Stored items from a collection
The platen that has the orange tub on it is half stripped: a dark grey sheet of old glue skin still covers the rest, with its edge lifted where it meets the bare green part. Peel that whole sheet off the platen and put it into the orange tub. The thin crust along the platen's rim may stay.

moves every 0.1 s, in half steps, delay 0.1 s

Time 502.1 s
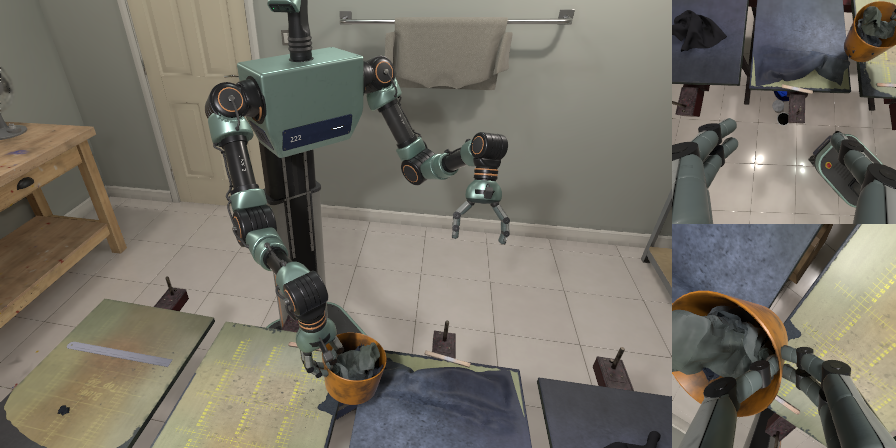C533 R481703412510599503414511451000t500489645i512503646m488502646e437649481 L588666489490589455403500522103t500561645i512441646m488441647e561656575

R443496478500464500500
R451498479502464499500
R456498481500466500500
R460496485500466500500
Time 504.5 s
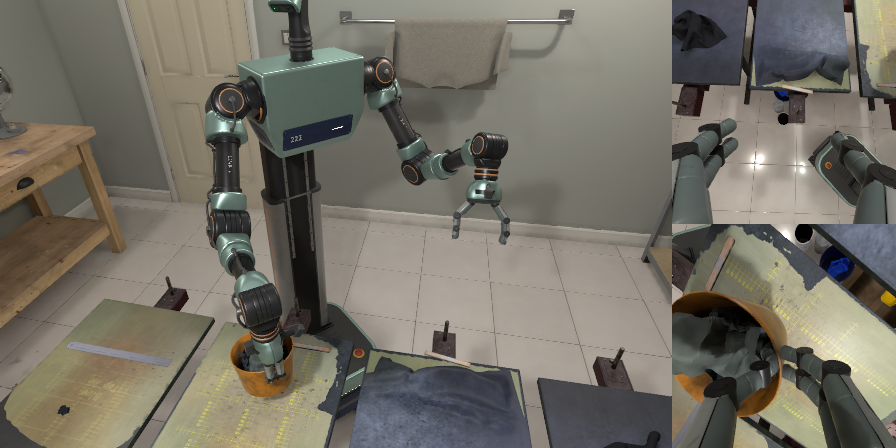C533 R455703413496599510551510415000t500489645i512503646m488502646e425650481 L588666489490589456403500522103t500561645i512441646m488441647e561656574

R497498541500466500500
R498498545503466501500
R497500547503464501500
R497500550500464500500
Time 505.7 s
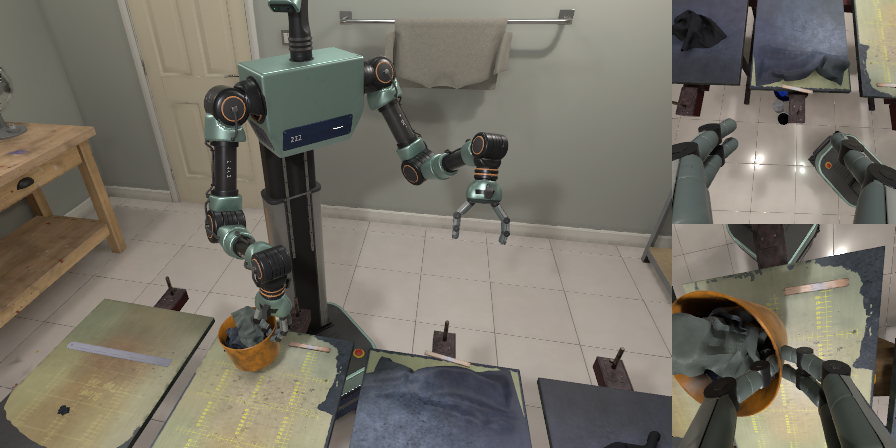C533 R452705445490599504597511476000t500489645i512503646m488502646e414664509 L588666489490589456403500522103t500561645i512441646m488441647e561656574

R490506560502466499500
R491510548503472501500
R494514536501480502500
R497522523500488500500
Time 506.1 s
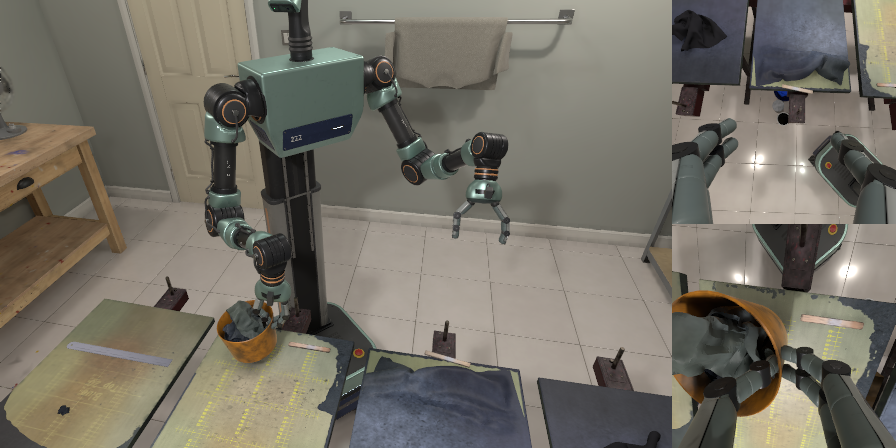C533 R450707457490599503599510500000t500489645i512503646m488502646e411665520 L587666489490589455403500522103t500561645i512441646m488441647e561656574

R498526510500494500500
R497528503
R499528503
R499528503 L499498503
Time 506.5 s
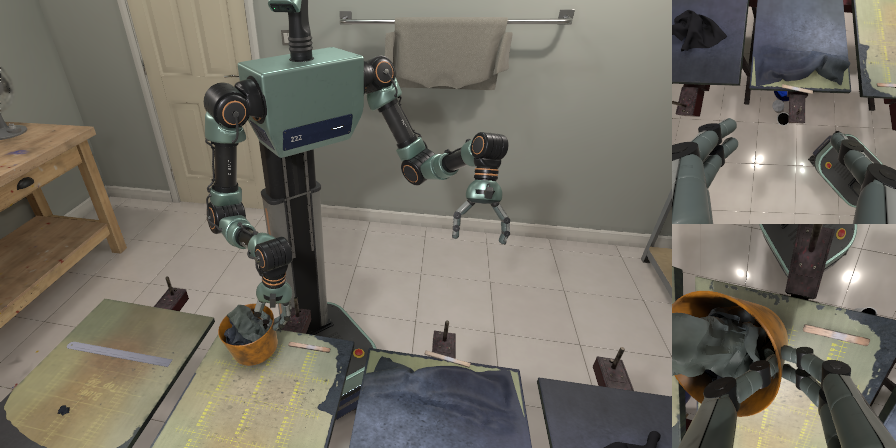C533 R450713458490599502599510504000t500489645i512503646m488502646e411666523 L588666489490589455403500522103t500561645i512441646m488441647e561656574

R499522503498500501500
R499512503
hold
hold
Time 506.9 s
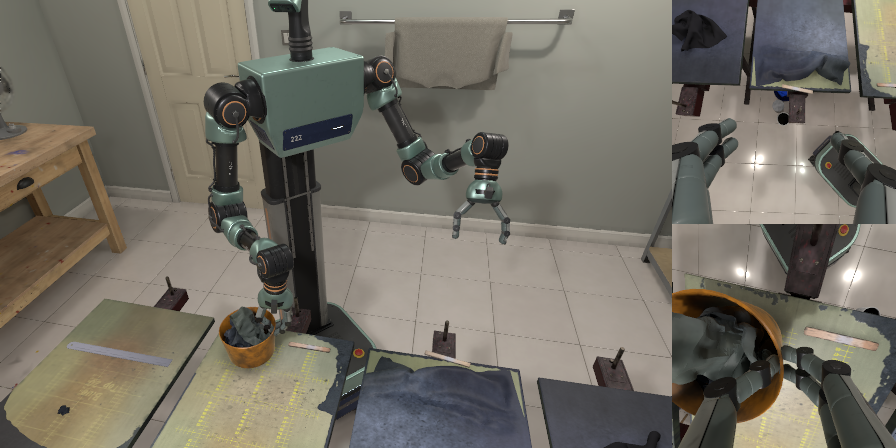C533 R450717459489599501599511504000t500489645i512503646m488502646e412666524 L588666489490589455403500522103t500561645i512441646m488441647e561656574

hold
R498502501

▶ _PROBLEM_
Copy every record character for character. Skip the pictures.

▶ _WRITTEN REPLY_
The platen that has the orange tub on it is half stripped: a dark grey sheet of old glue skin still covers the rest, with its edge lifted where it meets the bare green part. Peel that whole sheet off the platen and put it into the orange tub. The thin crust along the platen's rim may stay.

moves every 0.1 s, in half steps, delay 0.1 s

Time 502.1 s
C533 R481703412510599503414511451000t500489645i512503646m488502646e437649481 L588666489490589455403500522103t500561645i512441646m488441647e561656575

R443496478500464500500
R451498479502464499500
R456498481500466500500
R460496485500466500500
Time 504.5 s
C533 R455703413496599510551510415000t500489645i512503646m488502646e425650481 L588666489490589456403500522103t500561645i512441646m488441647e561656574

R497498541500466500500
R498498545503466501500
R497500547503464501500
R497500550500464500500
Time 505.7 s
C533 R452705445490599504597511476000t500489645i512503646m488502646e414664509 L588666489490589456403500522103t500561645i512441646m488441647e561656574

R490506560502466499500
R491510548503472501500
R494514536501480502500
R497522523500488500500
Time 506.1 s
C533 R450707457490599503599510500000t500489645i512503646m488502646e411665520 L587666489490589455403500522103t500561645i512441646m488441647e561656574

R498526510500494500500
R497528503
R499528503
R499528503 L499498503
Time 506.5 s
C533 R450713458490599502599510504000t500489645i512503646m488502646e411666523 L588666489490589455403500522103t500561645i512441646m488441647e561656574

R499522503498500501500
R499512503
hold
hold
Time 506.9 s
C533 R450717459489599501599511504000t500489645i512503646m488502646e412666524 L588666489490589455403500522103t500561645i512441646m488441647e561656574

hold
R498502501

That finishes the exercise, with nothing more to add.